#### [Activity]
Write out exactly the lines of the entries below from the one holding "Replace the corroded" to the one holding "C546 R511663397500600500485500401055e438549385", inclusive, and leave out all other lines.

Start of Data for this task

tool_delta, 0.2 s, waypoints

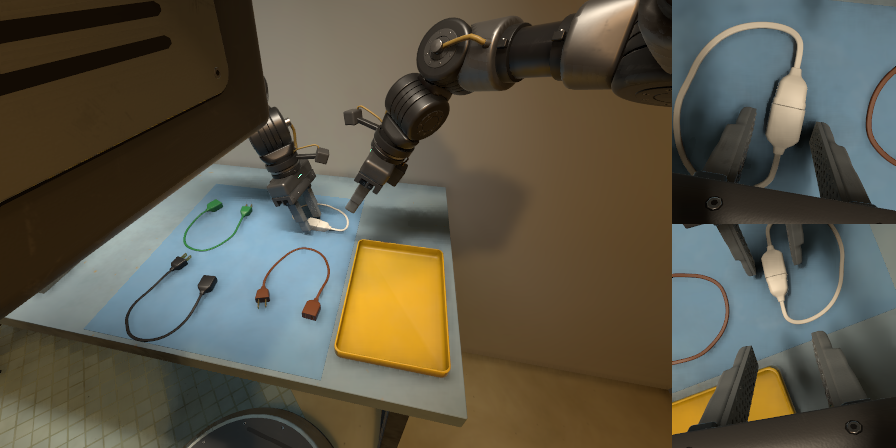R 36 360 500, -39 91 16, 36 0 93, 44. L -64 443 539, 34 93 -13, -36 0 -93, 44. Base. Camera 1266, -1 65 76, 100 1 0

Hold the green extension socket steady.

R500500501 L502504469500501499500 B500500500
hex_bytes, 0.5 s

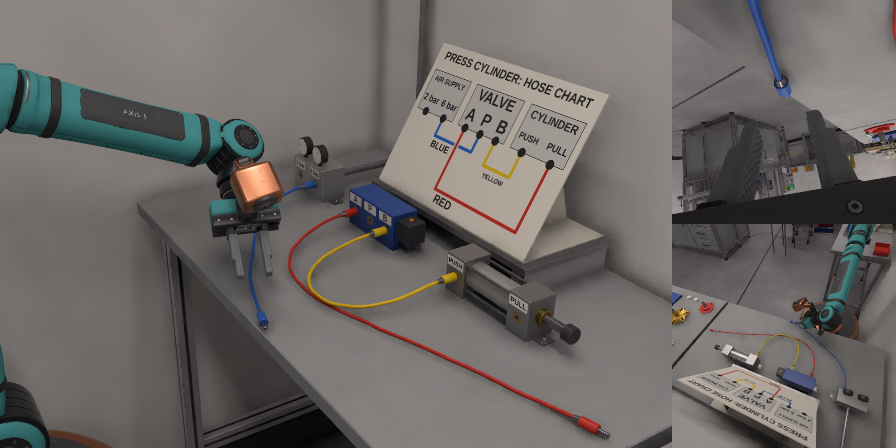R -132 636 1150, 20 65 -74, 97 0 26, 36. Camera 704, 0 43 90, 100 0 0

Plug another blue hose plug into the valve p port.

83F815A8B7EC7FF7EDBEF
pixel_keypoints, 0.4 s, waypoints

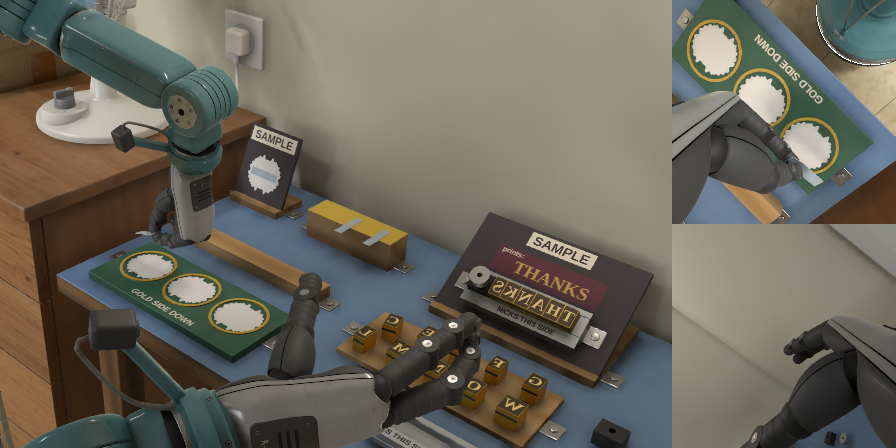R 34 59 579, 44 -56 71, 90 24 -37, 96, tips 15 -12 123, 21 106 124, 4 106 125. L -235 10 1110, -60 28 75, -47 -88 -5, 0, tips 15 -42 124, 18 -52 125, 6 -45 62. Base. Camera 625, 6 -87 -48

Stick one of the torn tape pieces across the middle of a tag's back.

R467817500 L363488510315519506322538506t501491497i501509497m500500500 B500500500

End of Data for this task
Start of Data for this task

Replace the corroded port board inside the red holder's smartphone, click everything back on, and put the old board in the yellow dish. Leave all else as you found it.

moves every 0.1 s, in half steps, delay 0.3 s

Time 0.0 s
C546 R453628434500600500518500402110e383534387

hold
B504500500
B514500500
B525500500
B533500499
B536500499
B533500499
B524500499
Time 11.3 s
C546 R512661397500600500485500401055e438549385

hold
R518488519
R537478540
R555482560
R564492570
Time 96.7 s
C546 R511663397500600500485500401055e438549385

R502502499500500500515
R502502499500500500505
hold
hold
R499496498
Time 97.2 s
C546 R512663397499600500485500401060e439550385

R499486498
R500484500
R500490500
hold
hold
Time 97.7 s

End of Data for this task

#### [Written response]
Replace the corroded port board inside the red holder's smartphone, click everything back on, and put the old board in the yellow dish. Leave all else as you found it.

moves every 0.1 s, in half steps, delay 0.3 s

Time 0.0 s
C546 R453628434500600500518500402110e383534387

hold
B504500500
B514500500
B525500500
B533500499
B536500499
B533500499
B524500499
Time 11.3 s
C546 R512661397500600500485500401055e438549385

hold
R518488519
R537478540
R555482560
R564492570
Time 96.7 s
C546 R511663397500600500485500401055e438549385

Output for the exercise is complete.